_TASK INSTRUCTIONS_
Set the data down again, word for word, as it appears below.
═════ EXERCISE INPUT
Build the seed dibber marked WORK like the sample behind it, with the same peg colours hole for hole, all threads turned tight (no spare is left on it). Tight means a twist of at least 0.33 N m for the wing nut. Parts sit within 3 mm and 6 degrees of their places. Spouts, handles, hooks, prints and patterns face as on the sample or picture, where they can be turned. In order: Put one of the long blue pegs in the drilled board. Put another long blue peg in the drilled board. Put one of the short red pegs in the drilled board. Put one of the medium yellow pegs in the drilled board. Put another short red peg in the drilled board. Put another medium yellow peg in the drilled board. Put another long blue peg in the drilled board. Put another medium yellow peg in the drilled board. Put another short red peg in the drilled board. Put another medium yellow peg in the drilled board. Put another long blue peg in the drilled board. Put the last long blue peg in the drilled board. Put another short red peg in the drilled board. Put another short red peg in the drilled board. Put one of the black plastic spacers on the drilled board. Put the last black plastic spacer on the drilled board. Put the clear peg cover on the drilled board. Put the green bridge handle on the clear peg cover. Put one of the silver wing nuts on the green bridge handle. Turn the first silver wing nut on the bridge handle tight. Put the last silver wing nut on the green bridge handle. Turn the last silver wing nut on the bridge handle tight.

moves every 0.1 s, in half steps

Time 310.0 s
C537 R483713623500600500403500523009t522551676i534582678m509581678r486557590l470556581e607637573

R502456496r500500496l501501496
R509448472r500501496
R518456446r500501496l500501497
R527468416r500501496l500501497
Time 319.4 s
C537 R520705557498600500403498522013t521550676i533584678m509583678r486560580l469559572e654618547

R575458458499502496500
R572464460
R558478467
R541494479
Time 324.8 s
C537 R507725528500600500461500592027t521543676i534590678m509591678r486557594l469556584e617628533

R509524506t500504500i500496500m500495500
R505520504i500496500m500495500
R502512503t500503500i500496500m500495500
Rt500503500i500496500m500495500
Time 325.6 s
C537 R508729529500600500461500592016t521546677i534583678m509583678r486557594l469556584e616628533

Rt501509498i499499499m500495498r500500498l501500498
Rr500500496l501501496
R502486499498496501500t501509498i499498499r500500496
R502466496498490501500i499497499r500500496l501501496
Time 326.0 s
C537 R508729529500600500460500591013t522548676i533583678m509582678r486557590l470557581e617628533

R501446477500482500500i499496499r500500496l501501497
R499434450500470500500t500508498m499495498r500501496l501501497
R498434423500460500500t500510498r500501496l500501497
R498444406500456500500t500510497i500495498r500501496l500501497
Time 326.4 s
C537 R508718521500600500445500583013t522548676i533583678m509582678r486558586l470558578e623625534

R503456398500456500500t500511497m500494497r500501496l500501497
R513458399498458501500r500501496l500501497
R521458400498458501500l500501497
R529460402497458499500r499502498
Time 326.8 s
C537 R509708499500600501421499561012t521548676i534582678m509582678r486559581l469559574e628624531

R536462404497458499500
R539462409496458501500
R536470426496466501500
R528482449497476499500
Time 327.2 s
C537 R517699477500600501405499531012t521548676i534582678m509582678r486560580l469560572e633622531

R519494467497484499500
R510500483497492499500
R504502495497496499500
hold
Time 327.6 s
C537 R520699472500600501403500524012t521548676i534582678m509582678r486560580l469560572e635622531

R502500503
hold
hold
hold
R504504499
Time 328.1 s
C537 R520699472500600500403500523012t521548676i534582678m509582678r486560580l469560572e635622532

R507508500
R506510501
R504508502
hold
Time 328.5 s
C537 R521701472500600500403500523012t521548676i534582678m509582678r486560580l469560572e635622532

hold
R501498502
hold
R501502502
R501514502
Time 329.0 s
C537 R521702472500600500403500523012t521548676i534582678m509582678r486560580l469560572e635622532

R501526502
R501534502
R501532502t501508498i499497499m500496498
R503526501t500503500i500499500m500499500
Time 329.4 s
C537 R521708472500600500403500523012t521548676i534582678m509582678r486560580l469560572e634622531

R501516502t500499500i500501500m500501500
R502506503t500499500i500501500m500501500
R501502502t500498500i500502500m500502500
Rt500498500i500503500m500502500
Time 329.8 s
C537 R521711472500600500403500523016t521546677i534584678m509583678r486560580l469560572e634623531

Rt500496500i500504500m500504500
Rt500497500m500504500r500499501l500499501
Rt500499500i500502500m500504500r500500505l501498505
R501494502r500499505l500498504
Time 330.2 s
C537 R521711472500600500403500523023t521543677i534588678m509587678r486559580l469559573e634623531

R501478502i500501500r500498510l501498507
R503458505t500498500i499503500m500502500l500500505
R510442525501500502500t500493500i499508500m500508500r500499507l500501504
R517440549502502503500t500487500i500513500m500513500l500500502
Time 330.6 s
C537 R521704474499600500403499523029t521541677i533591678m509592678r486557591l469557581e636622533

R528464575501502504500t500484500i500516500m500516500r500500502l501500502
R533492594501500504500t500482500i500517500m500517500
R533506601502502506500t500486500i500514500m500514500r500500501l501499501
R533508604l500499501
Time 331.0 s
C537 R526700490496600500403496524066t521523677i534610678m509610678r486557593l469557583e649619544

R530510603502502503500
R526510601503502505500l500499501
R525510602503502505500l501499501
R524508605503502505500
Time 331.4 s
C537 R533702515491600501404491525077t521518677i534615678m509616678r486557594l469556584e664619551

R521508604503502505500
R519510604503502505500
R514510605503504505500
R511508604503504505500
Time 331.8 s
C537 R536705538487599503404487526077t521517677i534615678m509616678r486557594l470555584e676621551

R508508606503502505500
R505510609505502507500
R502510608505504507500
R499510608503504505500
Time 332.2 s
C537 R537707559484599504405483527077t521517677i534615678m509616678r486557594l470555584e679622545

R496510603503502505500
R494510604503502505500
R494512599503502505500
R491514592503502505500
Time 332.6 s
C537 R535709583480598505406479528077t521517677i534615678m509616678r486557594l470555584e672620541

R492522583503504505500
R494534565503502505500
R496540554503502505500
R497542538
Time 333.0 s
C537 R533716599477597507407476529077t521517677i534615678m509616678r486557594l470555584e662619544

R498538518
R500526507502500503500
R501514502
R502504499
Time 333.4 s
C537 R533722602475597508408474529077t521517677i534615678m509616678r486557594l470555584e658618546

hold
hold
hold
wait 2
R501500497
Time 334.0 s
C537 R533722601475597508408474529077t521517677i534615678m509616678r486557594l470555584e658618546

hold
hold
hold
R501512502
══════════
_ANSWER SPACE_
Build the seed dibber marked WORK like the sample behind it, with the same peg colours hole for hole, all threads turned tight (no spare is left on it). Tight means a twist of at least 0.33 N m for the wing nut. Parts sit within 3 mm and 6 degrees of their places. Spouts, handles, hooks, prints and patterns face as on the sample or picture, where they can be turned. In order: Put one of the long blue pegs in the drilled board. Put another long blue peg in the drilled board. Put one of the short red pegs in the drilled board. Put one of the medium yellow pegs in the drilled board. Put another short red peg in the drilled board. Put another medium yellow peg in the drilled board. Put another long blue peg in the drilled board. Put another medium yellow peg in the drilled board. Put another short red peg in the drilled board. Put another medium yellow peg in the drilled board. Put another long blue peg in the drilled board. Put the last long blue peg in the drilled board. Put another short red peg in the drilled board. Put another short red peg in the drilled board. Put one of the black plastic spacers on the drilled board. Put the last black plastic spacer on the drilled board. Put the clear peg cover on the drilled board. Put the green bridge handle on the clear peg cover. Put one of the silver wing nuts on the green bridge handle. Turn the first silver wing nut on the bridge handle tight. Put the last silver wing nut on the green bridge handle. Turn the last silver wing nut on the bridge handle tight.

moves every 0.1 s, in half steps

Time 310.0 s
C537 R483713623500600500403500523009t522551676i534582678m509581678r486557590l470556581e607637573

R502456496r500500496l501501496
R509448472r500501496
R518456446r500501496l500501497
R527468416r500501496l500501497
Time 319.4 s
C537 R520705557498600500403498522013t521550676i533584678m509583678r486560580l469559572e654618547

R575458458499502496500
R572464460
R558478467
R541494479
Time 324.8 s
C537 R507725528500600500461500592027t521543676i534590678m509591678r486557594l469556584e617628533

R509524506t500504500i500496500m500495500
R505520504i500496500m500495500
R502512503t500503500i500496500m500495500
Rt500503500i500496500m500495500
Time 325.6 s
C537 R508729529500600500461500592016t521546677i534583678m509583678r486557594l469556584e616628533

Rt501509498i499499499m500495498r500500498l501500498
Rr500500496l501501496
R502486499498496501500t501509498i499498499r500500496
R502466496498490501500i499497499r500500496l501501496
Time 326.0 s
C537 R508729529500600500460500591013t522548676i533583678m509582678r486557590l470557581e617628533

R501446477500482500500i499496499r500500496l501501497
R499434450500470500500t500508498m499495498r500501496l501501497
R498434423500460500500t500510498r500501496l500501497
R498444406500456500500t500510497i500495498r500501496l500501497
Time 326.4 s
C537 R508718521500600500445500583013t522548676i533583678m509582678r486558586l470558578e623625534

R503456398500456500500t500511497m500494497r500501496l500501497
R513458399498458501500r500501496l500501497
R521458400498458501500l500501497
R529460402497458499500r499502498
Time 326.8 s
C537 R509708499500600501421499561012t521548676i534582678m509582678r486559581l469559574e628624531

R536462404497458499500
R539462409496458501500
R536470426496466501500
R528482449497476499500
Time 327.2 s
C537 R517699477500600501405499531012t521548676i534582678m509582678r486560580l469560572e633622531

R519494467497484499500
R510500483497492499500
R504502495497496499500
hold
Time 327.6 s
C537 R520699472500600501403500524012t521548676i534582678m509582678r486560580l469560572e635622531

R502500503
hold
hold
hold
R504504499
Time 328.1 s
C537 R520699472500600500403500523012t521548676i534582678m509582678r486560580l469560572e635622532

R507508500
R506510501
R504508502
hold
Time 328.5 s
C537 R521701472500600500403500523012t521548676i534582678m509582678r486560580l469560572e635622532

hold
R501498502
hold
R501502502
R501514502
Time 329.0 s
C537 R521702472500600500403500523012t521548676i534582678m509582678r486560580l469560572e635622532

R501526502
R501534502
R501532502t501508498i499497499m500496498
R503526501t500503500i500499500m500499500
Time 329.4 s
C537 R521708472500600500403500523012t521548676i534582678m509582678r486560580l469560572e634622531

R501516502t500499500i500501500m500501500
R502506503t500499500i500501500m500501500
R501502502t500498500i500502500m500502500
Rt500498500i500503500m500502500
Time 329.8 s
C537 R521711472500600500403500523016t521546677i534584678m509583678r486560580l469560572e634623531

Rt500496500i500504500m500504500
Rt500497500m500504500r500499501l500499501
Rt500499500i500502500m500504500r500500505l501498505
R501494502r500499505l500498504
Time 330.2 s
C537 R521711472500600500403500523023t521543677i534588678m509587678r486559580l469559573e634623531

R501478502i500501500r500498510l501498507
R503458505t500498500i499503500m500502500l500500505
R510442525501500502500t500493500i499508500m500508500r500499507l500501504
R517440549502502503500t500487500i500513500m500513500l500500502
Time 330.6 s
C537 R521704474499600500403499523029t521541677i533591678m509592678r486557591l469557581e636622533

R528464575501502504500t500484500i500516500m500516500r500500502l501500502
R533492594501500504500t500482500i500517500m500517500
R533506601502502506500t500486500i500514500m500514500r500500501l501499501
R533508604l500499501
Time 331.0 s
C537 R526700490496600500403496524066t521523677i534610678m509610678r486557593l469557583e649619544

R530510603502502503500
R526510601503502505500l500499501
R525510602503502505500l501499501
R524508605503502505500
Time 331.4 s
C537 R533702515491600501404491525077t521518677i534615678m509616678r486557594l469556584e664619551

R521508604503502505500
R519510604503502505500
R514510605503504505500
R511508604503504505500
Time 331.8 s
C537 R536705538487599503404487526077t521517677i534615678m509616678r486557594l470555584e676621551

R508508606503502505500
R505510609505502507500
R502510608505504507500
R499510608503504505500
Time 332.2 s
C537 R537707559484599504405483527077t521517677i534615678m509616678r486557594l470555584e679622545

R496510603503502505500
R494510604503502505500
R494512599503502505500
R491514592503502505500
Time 332.6 s
C537 R535709583480598505406479528077t521517677i534615678m509616678r486557594l470555584e672620541

R492522583503504505500
R494534565503502505500
R496540554503502505500
R497542538
Time 333.0 s
C537 R533716599477597507407476529077t521517677i534615678m509616678r486557594l470555584e662619544

R498538518
R500526507502500503500
R501514502
R502504499
Time 333.4 s
C537 R533722602475597508408474529077t521517677i534615678m509616678r486557594l470555584e658618546

hold
hold
hold
wait 2
R501500497
Time 334.0 s
C537 R533722601475597508408474529077t521517677i534615678m509616678r486557594l470555584e658618546

hold
hold
hold
R501512502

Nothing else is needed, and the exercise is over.